I am just getting started with RT qPCR, but what I understand from my supervisor, many traditional housekeeping genes are actually not expressed as predictably as we like them to be and there is great variations among cell types and tissues. Therefore it should be stressed that a given tissue must be analyzed for proper normalization genes before doing your experiment, or there's a risk that you normalize to a gene that will lead to wrong interpretation of your data.

A former student of the lab did this work which explains the problem in more detail: Bonefeld BE, Elfving B, Wegener G: Reference genes for normalization: a study of rat brain tissue. Synapse 2008, 62:302-309

Hi, just wondering about the use of housekeeper; do you think using Atp5b and Rpl10 are okay?

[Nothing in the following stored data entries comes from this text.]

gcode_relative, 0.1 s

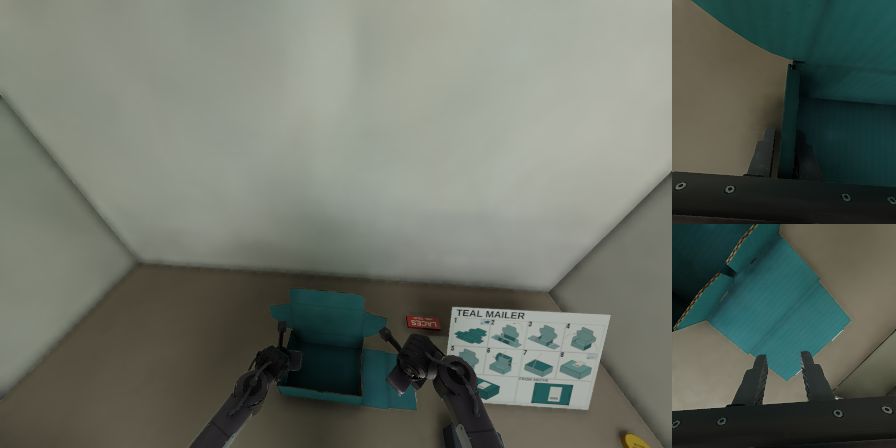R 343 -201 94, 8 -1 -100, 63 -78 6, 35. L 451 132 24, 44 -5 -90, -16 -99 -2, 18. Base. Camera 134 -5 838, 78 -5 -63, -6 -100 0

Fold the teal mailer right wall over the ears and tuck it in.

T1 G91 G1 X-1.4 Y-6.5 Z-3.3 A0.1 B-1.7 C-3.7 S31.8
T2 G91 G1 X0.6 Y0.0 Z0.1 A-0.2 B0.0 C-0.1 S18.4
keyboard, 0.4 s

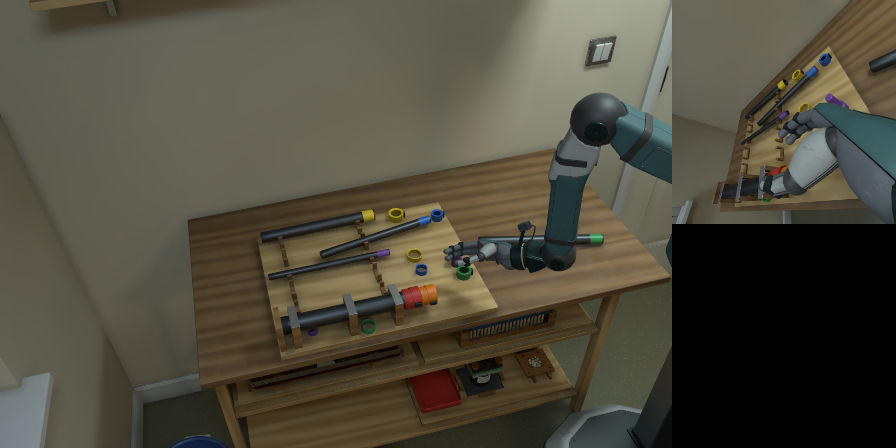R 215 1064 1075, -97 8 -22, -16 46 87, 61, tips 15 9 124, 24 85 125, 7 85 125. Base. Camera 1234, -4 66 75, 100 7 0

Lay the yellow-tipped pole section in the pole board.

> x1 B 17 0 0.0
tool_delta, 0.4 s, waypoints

We found that using qBASE Plus software (from Biogazelle) was very helpful in determining which genes to use for normalization. We started with 10 so-called "housekeeping" genes in our organism (Boophilus microplus) and in the end only found that two of these were sufficiently constant to be used for normalization. Interestingly enough Beta-actin was not one of them (it has been used as a normalizing gene in various other previous publications for B. microplus).

You might like to check the following article - it really discusses why you should always check if the reference genes you have chosen to normalize against can be used under your experimental conditions.

Guénin, S., et al, 2009. Normalization of qRT-PCR data: the necessity of adopting a systematic, experimental conditions-specific, validation of references. Journal of Experimental Botany 60, 487-493.

And the article for qBASE:

Hellemans, J., et al, 2007. qBase relative quantification framework and software for management and automated analysis of real-time quantitative PCR data. Genome Biology 8.